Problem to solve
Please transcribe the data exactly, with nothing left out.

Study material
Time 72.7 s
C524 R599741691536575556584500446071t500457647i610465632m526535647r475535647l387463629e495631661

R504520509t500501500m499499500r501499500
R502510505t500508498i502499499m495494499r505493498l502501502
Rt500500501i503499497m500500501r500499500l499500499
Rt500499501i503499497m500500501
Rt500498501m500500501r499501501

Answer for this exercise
Time 72.7 s
C524 R599741691536575556584500446071t500457647i610465632m526535647r475535647l387463629e495631661

R504520509t500501500m499499500r501499500
R502510505t500508498i502499499m495494499r505493498l502501502
Rt500500501i503499497m500500501r500499500l499500499
Rt500499501i503499497m500500501
Rt500498501m500500501r499501501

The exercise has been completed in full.